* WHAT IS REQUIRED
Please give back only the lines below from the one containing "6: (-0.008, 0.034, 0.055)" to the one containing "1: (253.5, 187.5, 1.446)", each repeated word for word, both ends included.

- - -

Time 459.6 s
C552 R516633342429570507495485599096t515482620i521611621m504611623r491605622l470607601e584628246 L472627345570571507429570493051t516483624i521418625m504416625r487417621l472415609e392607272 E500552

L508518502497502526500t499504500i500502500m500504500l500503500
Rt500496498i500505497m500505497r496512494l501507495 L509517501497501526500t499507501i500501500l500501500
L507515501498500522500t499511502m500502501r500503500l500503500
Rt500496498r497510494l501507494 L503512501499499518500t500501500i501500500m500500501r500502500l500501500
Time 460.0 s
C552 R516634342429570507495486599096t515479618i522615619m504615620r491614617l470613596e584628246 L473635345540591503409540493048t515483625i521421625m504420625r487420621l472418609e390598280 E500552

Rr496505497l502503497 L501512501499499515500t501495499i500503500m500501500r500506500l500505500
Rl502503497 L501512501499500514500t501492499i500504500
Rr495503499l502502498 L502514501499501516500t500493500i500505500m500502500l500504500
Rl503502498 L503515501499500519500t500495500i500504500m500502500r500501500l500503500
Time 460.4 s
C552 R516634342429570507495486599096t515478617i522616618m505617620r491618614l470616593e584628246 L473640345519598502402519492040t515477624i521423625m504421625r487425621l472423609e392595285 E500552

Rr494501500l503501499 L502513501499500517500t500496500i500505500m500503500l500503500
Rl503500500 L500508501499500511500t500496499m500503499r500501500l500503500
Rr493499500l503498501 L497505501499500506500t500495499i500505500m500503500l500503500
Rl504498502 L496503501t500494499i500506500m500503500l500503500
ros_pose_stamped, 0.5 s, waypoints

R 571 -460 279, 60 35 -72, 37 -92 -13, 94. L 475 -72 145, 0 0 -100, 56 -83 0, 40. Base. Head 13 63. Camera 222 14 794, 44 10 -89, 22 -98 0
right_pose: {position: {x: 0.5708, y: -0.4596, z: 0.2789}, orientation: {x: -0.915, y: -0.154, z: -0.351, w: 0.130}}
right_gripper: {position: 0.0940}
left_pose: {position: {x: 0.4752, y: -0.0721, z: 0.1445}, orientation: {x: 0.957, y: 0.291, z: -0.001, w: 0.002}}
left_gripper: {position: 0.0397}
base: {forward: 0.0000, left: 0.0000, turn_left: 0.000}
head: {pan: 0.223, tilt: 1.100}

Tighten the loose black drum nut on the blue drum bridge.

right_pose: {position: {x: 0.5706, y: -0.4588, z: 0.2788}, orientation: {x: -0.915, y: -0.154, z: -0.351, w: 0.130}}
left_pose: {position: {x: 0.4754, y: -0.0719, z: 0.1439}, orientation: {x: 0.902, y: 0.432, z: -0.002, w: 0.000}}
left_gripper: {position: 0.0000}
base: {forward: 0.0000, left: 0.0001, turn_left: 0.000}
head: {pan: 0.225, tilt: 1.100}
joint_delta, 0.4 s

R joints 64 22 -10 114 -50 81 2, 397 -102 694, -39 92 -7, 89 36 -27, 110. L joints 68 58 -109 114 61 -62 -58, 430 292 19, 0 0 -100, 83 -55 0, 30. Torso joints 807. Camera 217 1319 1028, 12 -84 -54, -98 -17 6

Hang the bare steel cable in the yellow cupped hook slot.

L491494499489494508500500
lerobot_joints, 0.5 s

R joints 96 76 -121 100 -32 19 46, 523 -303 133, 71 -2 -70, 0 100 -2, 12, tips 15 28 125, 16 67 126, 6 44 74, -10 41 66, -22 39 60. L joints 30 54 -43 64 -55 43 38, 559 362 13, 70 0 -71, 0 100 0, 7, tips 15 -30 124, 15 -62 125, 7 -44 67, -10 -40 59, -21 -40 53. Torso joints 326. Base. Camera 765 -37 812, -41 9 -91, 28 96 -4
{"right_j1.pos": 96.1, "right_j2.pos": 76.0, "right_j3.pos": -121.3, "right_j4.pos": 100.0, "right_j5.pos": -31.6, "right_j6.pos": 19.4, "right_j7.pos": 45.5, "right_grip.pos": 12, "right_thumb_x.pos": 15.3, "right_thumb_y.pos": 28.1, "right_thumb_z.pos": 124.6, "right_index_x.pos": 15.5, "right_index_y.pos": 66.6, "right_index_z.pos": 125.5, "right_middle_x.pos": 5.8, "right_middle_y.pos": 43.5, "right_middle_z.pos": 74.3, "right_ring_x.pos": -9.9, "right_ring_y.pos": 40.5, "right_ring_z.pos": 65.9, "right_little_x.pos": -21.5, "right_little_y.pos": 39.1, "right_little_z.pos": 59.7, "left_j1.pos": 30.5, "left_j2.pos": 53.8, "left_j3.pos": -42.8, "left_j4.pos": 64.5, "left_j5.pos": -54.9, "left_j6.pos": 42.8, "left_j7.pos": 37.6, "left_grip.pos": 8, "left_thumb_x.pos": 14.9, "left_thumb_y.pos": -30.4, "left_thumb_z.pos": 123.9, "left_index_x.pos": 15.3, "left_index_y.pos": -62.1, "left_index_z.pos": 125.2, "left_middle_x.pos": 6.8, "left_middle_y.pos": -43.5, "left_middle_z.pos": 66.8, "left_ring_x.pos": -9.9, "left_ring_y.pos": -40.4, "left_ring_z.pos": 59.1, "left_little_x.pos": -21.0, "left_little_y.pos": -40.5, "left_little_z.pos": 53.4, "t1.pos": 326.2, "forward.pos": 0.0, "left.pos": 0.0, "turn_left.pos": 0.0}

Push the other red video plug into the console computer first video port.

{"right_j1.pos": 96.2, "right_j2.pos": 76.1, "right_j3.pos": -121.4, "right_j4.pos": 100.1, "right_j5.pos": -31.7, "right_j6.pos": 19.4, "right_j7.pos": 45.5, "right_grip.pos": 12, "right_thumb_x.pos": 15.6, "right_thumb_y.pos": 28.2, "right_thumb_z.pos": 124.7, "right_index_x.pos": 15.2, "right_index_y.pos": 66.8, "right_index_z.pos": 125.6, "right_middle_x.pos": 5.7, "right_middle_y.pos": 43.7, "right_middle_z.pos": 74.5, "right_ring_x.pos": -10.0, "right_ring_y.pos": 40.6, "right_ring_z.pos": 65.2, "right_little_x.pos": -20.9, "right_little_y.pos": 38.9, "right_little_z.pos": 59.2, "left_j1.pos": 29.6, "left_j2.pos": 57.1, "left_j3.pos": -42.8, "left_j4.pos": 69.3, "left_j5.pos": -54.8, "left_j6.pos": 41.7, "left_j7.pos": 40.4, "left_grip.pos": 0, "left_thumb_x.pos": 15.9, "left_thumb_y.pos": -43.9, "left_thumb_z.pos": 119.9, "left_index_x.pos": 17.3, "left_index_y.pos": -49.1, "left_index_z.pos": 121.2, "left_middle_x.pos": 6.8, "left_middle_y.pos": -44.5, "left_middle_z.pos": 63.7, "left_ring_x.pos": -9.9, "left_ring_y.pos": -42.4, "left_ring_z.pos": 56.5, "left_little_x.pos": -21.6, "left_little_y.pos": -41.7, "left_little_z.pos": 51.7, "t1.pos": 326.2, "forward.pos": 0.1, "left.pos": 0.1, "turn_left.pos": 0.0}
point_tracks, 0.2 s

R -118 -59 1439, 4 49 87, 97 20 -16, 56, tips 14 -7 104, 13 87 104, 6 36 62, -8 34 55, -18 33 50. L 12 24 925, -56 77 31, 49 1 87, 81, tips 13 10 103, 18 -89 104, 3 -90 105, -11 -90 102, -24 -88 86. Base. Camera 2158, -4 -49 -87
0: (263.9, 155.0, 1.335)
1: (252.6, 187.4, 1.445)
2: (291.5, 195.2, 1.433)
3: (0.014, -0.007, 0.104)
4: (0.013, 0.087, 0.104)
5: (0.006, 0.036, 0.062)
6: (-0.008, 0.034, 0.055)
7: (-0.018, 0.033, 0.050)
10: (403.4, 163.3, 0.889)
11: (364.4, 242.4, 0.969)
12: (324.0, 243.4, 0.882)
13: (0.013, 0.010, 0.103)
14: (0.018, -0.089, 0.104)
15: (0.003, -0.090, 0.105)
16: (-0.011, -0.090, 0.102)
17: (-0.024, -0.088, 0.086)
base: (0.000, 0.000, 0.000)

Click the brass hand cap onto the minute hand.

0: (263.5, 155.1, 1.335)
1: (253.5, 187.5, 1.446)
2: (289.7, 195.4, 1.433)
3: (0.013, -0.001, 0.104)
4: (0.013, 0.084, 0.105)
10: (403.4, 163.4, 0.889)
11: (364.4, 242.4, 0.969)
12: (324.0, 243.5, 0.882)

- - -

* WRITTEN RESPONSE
6: (-0.008, 0.034, 0.055)
7: (-0.018, 0.033, 0.050)
10: (403.4, 163.3, 0.889)
11: (364.4, 242.4, 0.969)
12: (324.0, 243.4, 0.882)
13: (0.013, 0.010, 0.103)
14: (0.018, -0.089, 0.104)
15: (0.003, -0.090, 0.105)
16: (-0.011, -0.090, 0.102)
17: (-0.024, -0.088, 0.086)
base: (0.000, 0.000, 0.000)

Click the brass hand cap onto the minute hand.

0: (263.5, 155.1, 1.335)
1: (253.5, 187.5, 1.446)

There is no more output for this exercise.